J’avais en outre l’esprit troublé par l’étiquette. Devais-je adresser la parole à quelqu’un qui avait fait vœu de silence ? Évidemment non ! Toutefois, m’approchant, j’ôtai ma casquette devant lui avec une déférence superstitieuse, issue du fond des siècles. Il me fit un léger salut en retour et cordial s’adressa à moi. Est-ce que je me rendais au couvent ? Qui étais-je ? Un Anglais ? Ah ! un Irlandais, alors ?

– Non, dis-je, un Écossais.

Un Écossais ? Ah ! il n’avait jamais vu d’Écossais auparavant. Et il m’examina de haut en bas, sa bonne grosse figure honnête avivée d’intérêt, comme un gamin pourrait regarder un lion ou un caïman. De lui j’appris avec déplaisir que je ne pourrais être reçu à Notre-Dame des Neiges. Peut-être y pourrais-je faire un repas, mais c’était tout. Et alors, comme notre conversation continuait, et qu’il découvrait que je n’étais pas un colporteur, mais un homme de lettres qui dessinait des paysages et se proposait d’écrire un livre, il modifia sa manière de voir quant à ma réception (car j’ai peur qu’on ait égard aux personnes de qualité même dans un couvent de trappistes). Il me dit que je devais demander le Père Prieur, et lui exposer mon cas sans réserve. Sur nouvelles réflexions, il décida de descendre lui-même avec moi. Il pensait qu’il pourrait s’arranger au mieux en ma faveur. Pourrait-il dire que j’étais un géographe ? Non. Je pensais, dans l’intérêt de la vérité, qu’il ne le pouvait vraiment pas.

– Très bien ! alors (avec contrariété) un auteur ?

Il apparut qu’il avait été au séminaire en même temps que six Irlandais, tous prêtres depuis longtemps, qui recevaient des journaux et le tenaient au courant de la situation des affaires ecclésiastiques en Angleterre.
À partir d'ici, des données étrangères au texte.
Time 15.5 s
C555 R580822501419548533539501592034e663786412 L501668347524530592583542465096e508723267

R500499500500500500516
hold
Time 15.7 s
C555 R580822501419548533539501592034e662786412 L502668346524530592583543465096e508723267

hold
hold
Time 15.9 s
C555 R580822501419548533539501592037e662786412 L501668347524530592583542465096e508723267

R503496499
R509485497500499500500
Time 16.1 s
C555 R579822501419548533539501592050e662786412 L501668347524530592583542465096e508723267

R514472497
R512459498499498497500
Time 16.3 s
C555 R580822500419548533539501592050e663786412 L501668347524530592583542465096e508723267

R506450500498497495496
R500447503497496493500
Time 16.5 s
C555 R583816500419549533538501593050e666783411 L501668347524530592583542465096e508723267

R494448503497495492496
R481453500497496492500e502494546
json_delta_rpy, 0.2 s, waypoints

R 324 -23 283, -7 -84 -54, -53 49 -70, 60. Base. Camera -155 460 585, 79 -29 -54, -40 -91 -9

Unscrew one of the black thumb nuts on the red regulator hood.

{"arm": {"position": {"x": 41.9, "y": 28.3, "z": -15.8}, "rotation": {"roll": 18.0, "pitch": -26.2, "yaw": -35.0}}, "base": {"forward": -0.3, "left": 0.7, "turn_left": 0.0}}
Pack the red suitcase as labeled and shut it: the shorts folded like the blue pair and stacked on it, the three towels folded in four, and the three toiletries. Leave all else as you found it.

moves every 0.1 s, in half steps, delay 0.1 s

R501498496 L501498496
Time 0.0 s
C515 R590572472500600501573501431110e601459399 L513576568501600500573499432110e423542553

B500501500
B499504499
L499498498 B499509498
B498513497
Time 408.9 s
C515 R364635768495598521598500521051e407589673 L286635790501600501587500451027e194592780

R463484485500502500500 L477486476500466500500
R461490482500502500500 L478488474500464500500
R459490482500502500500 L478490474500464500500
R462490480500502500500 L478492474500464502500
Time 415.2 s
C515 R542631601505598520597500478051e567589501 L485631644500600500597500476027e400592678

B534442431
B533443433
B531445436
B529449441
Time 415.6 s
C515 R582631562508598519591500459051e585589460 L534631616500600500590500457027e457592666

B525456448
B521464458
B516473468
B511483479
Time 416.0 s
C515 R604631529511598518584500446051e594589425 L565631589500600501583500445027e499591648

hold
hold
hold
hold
Il s’informa avec empressement du Dr Posey pour la conversion de qui le brave homme avait continué, depuis toujours, de prier soir et matin.

– Je pensais qu’il était très près de la vérité, dit-il. Et il y parviendra finalement. Il y a beaucoup d’efficacité dans la prière.

Il faut être un protestant obstiné, un mécréant pour pouvoir prendre autre chose que du plaisir à cette histoire d’espérance ingénue. Tandis qu’il était si près du sujet, le bon père me demanda si j’étais chrétien et quand il reconnut que je ne l’étais pas ou du moins pas à sa façon, il glissa là-dessus avec une grande bonne volonté.
La route que nous suivions et que ce père athlétique avait construite de ses mains en l’espace d’un an arriva à un coude et nous découvrit quelques bâtiments blancs, un peu plus loin à l’arrière du bois. Au même instant, la cloche une fois de plus sonna au lointain. Nous étions tout près du couvent. Père Apollinaire (ainsi se nommait mon compagnon) m’arrêta :

– Je ne dois plus vous parler à partir d’ici, dit-il. Demandez le frère portier et tout ira bien. Mais essayez de me revoir quand vous sortirez de nouveau dans le bois, où j’ai permission de vous parler. Je suis enchanté d’avoir fait votre connaissance.

Et alors, levant soudain les bras, agitant les doigts et criant par deux fois : « Je ne dois plus parler, je ne dois plus parler ! », il s’enfuit devant moi et disparut sous le porche du monastère.

J’avoue que cette excentricité un peu spectrale contribua un instant à raviver mes craintes. Mais là où un seul était si bon et si naïf, pourquoi tous ne seraient-ils point pareils ? J’assumai un cœur courageux et me dirigeai vers la porte aussi vite que Modestine, qui semblait avoir de l’antipathie pour les couvents, me le permit. Depuis que je la connaissais, c’était la première porte qu’elle ne montrait pas une hâte inconvenante à franchir. J’assignai l’endroit dans les formes, quoique avec un battement de cœur. Père Michel, le père hospitalier et une paire de frères en robe de bure vinrent au guichet et confabulèrent avec moi un moment. Je pense que mon sac était la grande curiosité : il avait déjà séduit l’âme du pauvre Apollinaire qui m’avait chargé, sous serment, de le montrer au Père Prieur. Mais que ce fut ma diplomatie ou mon sac ou la certitude rapidement répandue dans cette partie de la communauté affectée au service des étrangers, qu’après tout je n’étais pas un colporteur, je n’éprouvai nulle difficulté à être admis. Modestine fut emmenée par un frère lai aux écuries et moi-même et mon paquetage fûmes reçus à Notre-Dame des Neiges.